Realizing the Potential of FAIR Data Sharing in Life Sciences

The FAIR data principles – making research data Findable, Accessible, Interoperable, and Reusable – are an important framework guiding efforts to improve data management and sharing in the life sciences. Properly implementing FAIR has the potential to accelerate discovery, enable new integrative analyses, reduce duplicated efforts, and promote open and reproducible science. However, realizing this potential in practice faces a myriad of technical, ethical, motivational, and infrastructure challenges.

A survey on data sharing attitudes found 90% of life scientists support FAIR principles, but only 22% applied them in practice (Ali et al., 2020). This gap highlights hurdles still needing community-wide effort. Challenges include lack of standards, privacy/ethics concerns, proprietary data interests, outdated databases, few incentives, and cultural inertia against open data (Samur et al., 2021). But the tide is turning, with growing policies and initiatives aimed at facilitating and rewarding FAIR data sharing.

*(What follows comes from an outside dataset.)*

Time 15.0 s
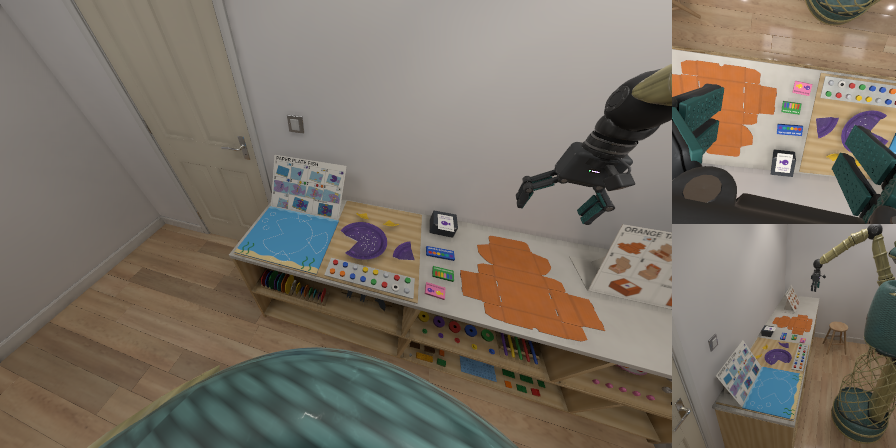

Funders like the NIH, Wellcome Trust and Chan Zuckerberg Initiative now require FAIR data management plans for grants (Hodson et al., 2021). The NIH STRIDES initiative is developing ontologies, identifiers and standards to enhance biomedical data FAIRness (Sansone et al., 2019). Publishers are increasingly mandating open data availability for publication, with some requiring FAIR principles (Cousijn et al., 2021). Repositories are collaborating on federated systems, like NIH’s AnVIL, to enable unified analyses across datasets (Raj et al., 2020). And large pharma companies like GSK are voluntarily releasing clinical trial data in machine-readable formats (Norgeot et al., 2020).

Beyond top-down policies, community efforts such as GO FAIR are providing implementation guides, tools, and training to address FAIR adoption challenges (Jacobsen et al., 2020). The ELIXIR FAIRplus project helps train researchers on FAIR data stewardship and provides templates for data management plans (Lin et al., 2021). The FAIRsharing registry indexes standards, repositories, and policies to improve findability of resources (Sansone et al., 2019). And the open source CEDAR metamodel enables semantically annotating and integrating biomedical data (Yu et al., 2020).

These initiatives demonstrate that, while challenging, concerted efforts across stakeholders can systematically address barriers to FAIR data sharing. But continued progress requires focused work, including:

  • Developing standardized ontologies, identifiers, and semantic annotations tailored for biomedicine data (Yu et al., 2020).
  • Federation of repositories into searchable data commons, while maintaining data protections (Raj et al., 2020).
  • Publisher enforcement of open data policies, with FAIR requirements (Cousijn et al., 2021).
  • Funders providing infrastructure and incentives for FAIR data curation and sharing (Hodson et al., 2021).
  • Showcasing benefits of FAIR sharing through use cases and success stories (Jacobsen et al., 2020).
  • Training researchers on FAIR skills, and meaningful cultural changes (Lin et al., 2021).

The life sciences community is recognizing that the benefits of FAIR data sharing outweigh the costs. Through continued collaboration, development of tools and standards, and implementation of supportive policies, the goal of FAIR data driving discovery can be translated into reality. But this requires deliberate, long-term effort to reshape practices and norms around open sharing and responsible reuse of biomedical data.